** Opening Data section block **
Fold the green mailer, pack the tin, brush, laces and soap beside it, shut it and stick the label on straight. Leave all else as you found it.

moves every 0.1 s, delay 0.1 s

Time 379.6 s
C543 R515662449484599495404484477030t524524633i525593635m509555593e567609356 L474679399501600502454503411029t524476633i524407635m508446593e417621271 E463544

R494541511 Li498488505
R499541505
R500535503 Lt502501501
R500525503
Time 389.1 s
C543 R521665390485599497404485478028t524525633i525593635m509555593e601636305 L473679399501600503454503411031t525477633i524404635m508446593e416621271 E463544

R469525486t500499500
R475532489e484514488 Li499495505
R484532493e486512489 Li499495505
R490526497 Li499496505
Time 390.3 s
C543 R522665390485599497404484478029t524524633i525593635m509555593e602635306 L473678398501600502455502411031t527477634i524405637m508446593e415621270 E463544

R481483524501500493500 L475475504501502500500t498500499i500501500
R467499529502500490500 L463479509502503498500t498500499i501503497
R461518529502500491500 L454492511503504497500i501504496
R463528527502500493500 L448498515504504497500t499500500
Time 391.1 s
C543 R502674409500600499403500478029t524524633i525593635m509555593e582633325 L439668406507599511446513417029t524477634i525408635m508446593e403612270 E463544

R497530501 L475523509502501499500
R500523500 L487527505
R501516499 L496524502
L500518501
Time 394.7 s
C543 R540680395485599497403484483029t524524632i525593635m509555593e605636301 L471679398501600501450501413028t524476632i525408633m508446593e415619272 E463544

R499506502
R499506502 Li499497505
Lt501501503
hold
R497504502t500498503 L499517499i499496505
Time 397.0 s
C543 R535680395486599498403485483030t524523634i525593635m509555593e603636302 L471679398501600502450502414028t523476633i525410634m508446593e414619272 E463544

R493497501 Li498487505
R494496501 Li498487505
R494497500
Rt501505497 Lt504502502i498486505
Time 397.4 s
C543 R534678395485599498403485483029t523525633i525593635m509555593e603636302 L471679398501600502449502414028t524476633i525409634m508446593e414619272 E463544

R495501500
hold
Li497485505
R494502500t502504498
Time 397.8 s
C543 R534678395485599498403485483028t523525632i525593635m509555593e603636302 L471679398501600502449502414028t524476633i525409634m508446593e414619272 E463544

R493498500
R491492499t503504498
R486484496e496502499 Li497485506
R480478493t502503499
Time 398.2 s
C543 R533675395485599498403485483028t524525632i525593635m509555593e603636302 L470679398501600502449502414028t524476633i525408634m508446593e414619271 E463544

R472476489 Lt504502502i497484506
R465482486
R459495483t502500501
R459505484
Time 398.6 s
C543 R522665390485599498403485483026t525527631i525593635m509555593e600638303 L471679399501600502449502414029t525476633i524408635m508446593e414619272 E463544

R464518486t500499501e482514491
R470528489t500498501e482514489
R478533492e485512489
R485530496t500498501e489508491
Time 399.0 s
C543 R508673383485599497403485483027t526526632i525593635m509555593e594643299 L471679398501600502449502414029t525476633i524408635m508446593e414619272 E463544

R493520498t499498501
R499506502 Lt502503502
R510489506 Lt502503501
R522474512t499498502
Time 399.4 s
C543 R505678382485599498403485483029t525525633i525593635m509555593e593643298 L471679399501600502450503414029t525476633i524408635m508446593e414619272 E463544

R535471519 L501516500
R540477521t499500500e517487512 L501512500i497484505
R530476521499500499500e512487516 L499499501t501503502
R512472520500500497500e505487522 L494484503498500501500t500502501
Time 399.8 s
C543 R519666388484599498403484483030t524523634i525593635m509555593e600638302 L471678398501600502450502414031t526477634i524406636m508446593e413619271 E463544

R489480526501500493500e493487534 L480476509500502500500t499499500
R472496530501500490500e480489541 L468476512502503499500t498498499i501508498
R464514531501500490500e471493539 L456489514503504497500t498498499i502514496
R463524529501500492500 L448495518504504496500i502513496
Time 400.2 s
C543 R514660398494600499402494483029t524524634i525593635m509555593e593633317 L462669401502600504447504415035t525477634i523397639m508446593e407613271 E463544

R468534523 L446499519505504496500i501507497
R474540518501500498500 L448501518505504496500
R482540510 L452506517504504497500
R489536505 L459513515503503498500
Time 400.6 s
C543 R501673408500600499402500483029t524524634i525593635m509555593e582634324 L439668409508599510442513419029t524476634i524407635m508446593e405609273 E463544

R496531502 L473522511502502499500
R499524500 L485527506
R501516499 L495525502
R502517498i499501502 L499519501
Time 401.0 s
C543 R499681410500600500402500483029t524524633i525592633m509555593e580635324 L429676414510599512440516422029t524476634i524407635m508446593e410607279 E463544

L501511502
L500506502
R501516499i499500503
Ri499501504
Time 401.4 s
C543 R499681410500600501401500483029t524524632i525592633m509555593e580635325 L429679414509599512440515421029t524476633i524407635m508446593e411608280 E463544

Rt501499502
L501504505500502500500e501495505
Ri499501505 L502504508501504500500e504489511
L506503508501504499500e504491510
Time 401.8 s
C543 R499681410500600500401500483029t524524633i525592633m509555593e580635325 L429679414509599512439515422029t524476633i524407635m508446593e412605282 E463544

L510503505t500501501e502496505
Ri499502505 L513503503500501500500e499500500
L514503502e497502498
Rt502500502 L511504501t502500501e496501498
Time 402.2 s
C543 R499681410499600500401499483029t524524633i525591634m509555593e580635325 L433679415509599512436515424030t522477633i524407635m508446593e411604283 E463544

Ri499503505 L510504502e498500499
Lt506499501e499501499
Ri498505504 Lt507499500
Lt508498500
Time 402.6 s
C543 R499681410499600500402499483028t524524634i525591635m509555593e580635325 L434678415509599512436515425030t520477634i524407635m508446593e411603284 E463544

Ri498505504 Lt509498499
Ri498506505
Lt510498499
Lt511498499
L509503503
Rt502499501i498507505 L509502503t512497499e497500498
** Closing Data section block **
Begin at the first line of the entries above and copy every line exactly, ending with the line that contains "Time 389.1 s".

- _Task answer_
Fold the green mailer, pack the tin, brush, laces and soap beside it, shut it and stick the label on straight. Leave all else as you found it.

moves every 0.1 s, delay 0.1 s

Time 379.6 s
C543 R515662449484599495404484477030t524524633i525593635m509555593e567609356 L474679399501600502454503411029t524476633i524407635m508446593e417621271 E463544

R494541511 Li498488505
R499541505
R500535503 Lt502501501
R500525503
Time 389.1 s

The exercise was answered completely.